Но можно ли обойтись без этого параграфа? Имеет ли он, заместитель директора, на это право? Он тоже ведь ответственное лицо! Кем рисковать – собой или этим юным Мариничем?
А может быть, действительно дать только лишь главбуху «строгача»? И с предупреждением…
Андрея Семеныча томило молчание Стрельцова. Он в этом угадывал недоброе. Василий Алексеевич человек отзывчивый, и если он сейчас так надолго задумался над бумагой, значит, набирается злости, чтобы подавить в себе доброту и поступить, как полагается по закону. Независимо от последствий.

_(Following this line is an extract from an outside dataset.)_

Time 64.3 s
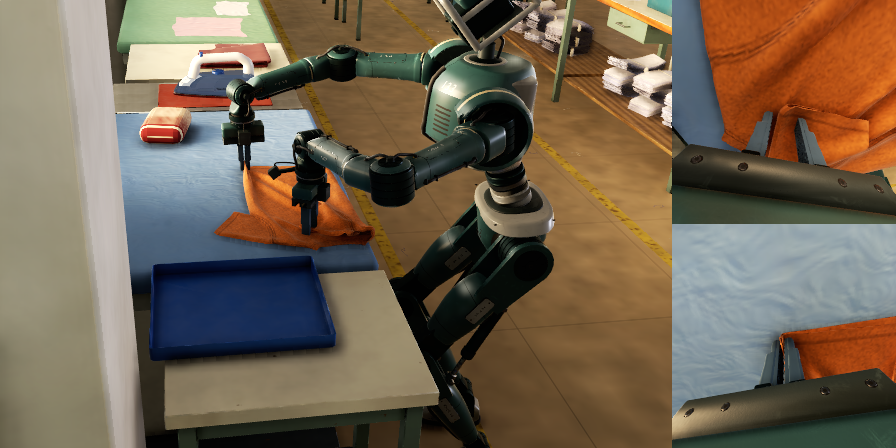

– …И какие только в жизни не случаются драмы! Вот тебе любовь, нежность, и вдруг… – Андрею Семенычу хотелось возвышенностью своих слов повлиять на Стрельцова, пробудить и в нем такие же ответные мысли. – Василий Алексеевич, вероятно, и в вашей молодости…
Стрельцов выпрямил плечи. Чудак Андрей Семеныч! До чего же наивен, прозрачен весь этот пафос!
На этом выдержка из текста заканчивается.